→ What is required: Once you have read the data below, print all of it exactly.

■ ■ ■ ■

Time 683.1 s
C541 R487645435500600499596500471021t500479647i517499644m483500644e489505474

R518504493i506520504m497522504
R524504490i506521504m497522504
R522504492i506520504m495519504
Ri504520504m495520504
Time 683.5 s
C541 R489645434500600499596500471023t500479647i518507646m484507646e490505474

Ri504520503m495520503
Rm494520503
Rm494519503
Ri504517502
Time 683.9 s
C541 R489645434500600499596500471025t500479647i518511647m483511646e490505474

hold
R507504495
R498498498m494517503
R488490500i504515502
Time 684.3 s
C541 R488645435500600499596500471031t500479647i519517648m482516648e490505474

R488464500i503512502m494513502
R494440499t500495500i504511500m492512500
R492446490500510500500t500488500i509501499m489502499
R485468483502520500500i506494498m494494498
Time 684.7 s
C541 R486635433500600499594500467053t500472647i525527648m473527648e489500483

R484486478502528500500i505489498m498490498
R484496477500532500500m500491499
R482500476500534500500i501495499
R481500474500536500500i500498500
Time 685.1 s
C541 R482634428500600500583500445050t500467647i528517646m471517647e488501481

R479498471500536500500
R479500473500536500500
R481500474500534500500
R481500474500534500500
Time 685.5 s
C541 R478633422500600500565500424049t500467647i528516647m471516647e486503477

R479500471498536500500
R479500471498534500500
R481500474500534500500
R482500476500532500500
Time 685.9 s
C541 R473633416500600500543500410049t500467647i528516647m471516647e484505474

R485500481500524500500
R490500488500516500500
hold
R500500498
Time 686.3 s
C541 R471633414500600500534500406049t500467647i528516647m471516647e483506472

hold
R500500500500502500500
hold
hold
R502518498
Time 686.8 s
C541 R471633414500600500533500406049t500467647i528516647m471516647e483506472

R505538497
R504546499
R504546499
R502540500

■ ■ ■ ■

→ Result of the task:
Time 683.1 s
C541 R487645435500600499596500471021t500479647i517499644m483500644e489505474

R518504493i506520504m497522504
R524504490i506521504m497522504
R522504492i506520504m495519504
Ri504520504m495520504
Time 683.5 s
C541 R489645434500600499596500471023t500479647i518507646m484507646e490505474

Ri504520503m495520503
Rm494520503
Rm494519503
Ri504517502
Time 683.9 s
C541 R489645434500600499596500471025t500479647i518511647m483511646e490505474

hold
R507504495
R498498498m494517503
R488490500i504515502
Time 684.3 s
C541 R488645435500600499596500471031t500479647i519517648m482516648e490505474

R488464500i503512502m494513502
R494440499t500495500i504511500m492512500
R492446490500510500500t500488500i509501499m489502499
R485468483502520500500i506494498m494494498
Time 684.7 s
C541 R486635433500600499594500467053t500472647i525527648m473527648e489500483

R484486478502528500500i505489498m498490498
R484496477500532500500m500491499
R482500476500534500500i501495499
R481500474500536500500i500498500
Time 685.1 s
C541 R482634428500600500583500445050t500467647i528517646m471517647e488501481

R479498471500536500500
R479500473500536500500
R481500474500534500500
R481500474500534500500
Time 685.5 s
C541 R478633422500600500565500424049t500467647i528516647m471516647e486503477

R479500471498536500500
R479500471498534500500
R481500474500534500500
R482500476500532500500
Time 685.9 s
C541 R473633416500600500543500410049t500467647i528516647m471516647e484505474

R485500481500524500500
R490500488500516500500
hold
R500500498
Time 686.3 s
C541 R471633414500600500534500406049t500467647i528516647m471516647e483506472

hold
R500500500500502500500
hold
hold
R502518498
Time 686.8 s
C541 R471633414500600500533500406049t500467647i528516647m471516647e483506472

R505538497
R504546499
R504546499
R502540500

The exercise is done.